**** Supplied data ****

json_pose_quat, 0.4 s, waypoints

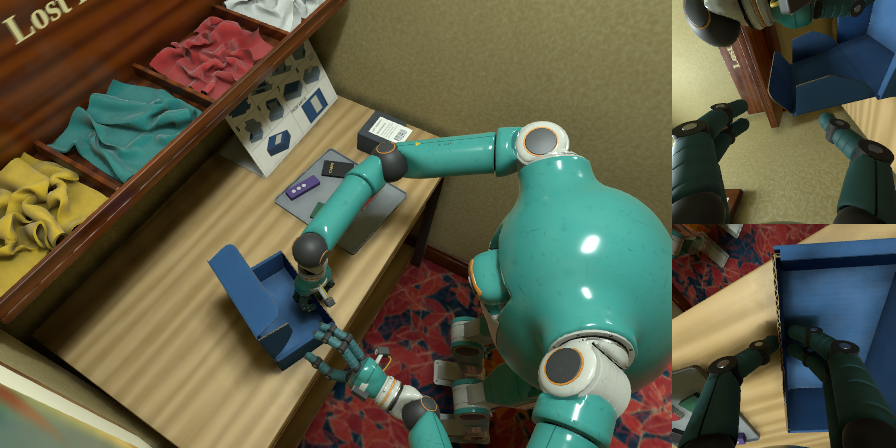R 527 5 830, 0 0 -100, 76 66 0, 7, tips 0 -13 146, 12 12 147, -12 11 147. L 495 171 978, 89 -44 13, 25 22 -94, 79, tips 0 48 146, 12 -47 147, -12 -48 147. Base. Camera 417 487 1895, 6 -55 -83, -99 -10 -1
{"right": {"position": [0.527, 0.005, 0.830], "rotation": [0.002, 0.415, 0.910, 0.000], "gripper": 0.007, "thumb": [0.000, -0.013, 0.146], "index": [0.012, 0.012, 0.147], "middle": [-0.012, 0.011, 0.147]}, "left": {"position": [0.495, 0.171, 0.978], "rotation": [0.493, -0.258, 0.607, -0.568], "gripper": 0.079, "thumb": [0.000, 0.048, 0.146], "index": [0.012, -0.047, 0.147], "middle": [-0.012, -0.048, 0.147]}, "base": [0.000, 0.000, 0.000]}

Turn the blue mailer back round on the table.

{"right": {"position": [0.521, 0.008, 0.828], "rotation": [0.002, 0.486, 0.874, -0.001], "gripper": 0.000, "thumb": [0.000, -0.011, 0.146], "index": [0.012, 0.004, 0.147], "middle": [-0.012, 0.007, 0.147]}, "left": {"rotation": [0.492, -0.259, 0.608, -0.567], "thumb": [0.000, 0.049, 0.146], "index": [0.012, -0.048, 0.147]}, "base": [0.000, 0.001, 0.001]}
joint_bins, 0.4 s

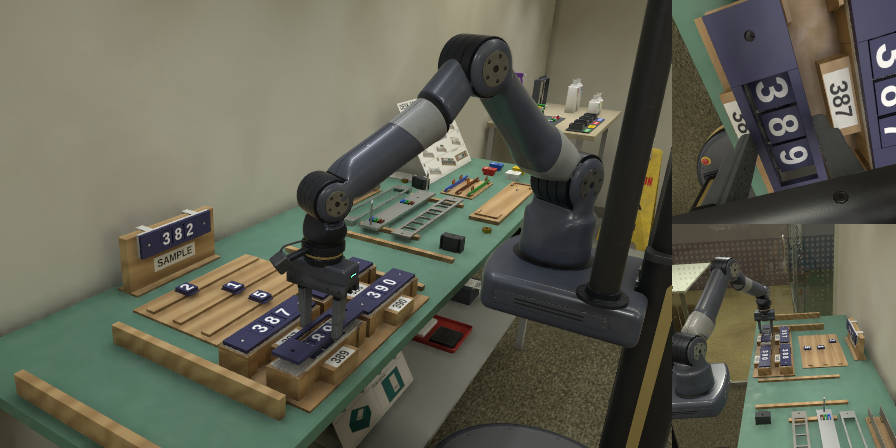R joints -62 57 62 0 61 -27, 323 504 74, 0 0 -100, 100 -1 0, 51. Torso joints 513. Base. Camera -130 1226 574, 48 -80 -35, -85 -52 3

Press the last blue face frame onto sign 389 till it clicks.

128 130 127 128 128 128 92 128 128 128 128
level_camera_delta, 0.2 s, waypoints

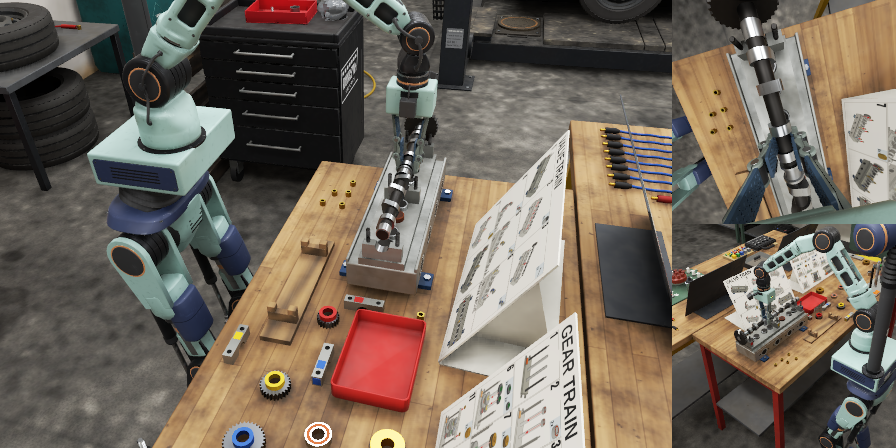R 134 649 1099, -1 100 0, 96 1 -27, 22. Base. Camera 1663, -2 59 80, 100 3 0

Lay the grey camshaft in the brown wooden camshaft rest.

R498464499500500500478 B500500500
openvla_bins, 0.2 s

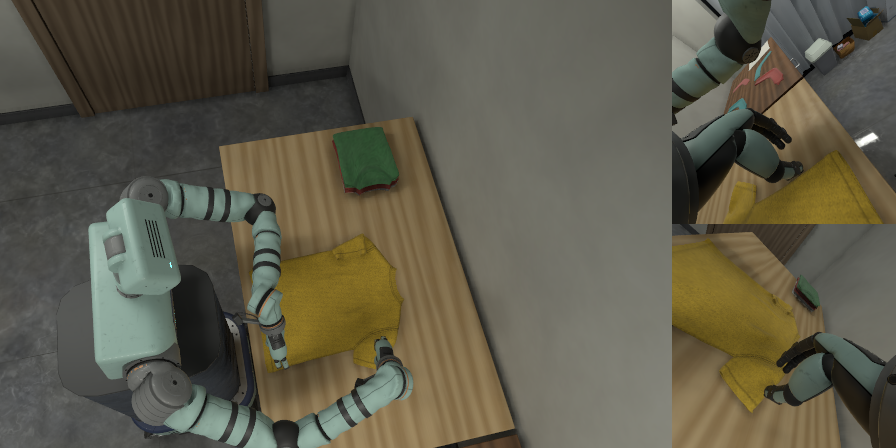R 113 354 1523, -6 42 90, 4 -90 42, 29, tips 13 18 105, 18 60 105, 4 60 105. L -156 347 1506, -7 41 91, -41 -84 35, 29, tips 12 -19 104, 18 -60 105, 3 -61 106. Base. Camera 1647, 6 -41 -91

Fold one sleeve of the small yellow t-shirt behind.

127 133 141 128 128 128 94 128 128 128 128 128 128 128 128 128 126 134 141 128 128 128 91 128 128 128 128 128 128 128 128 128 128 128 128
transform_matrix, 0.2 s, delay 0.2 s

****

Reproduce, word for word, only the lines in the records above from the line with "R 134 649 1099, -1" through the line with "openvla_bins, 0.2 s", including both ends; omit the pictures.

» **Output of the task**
R 134 649 1099, -1 100 0, 96 1 -27, 22. Base. Camera 1663, -2 59 80, 100 3 0

Lay the grey camshaft in the brown wooden camshaft rest.

R498464499500500500478 B500500500
openvla_bins, 0.2 s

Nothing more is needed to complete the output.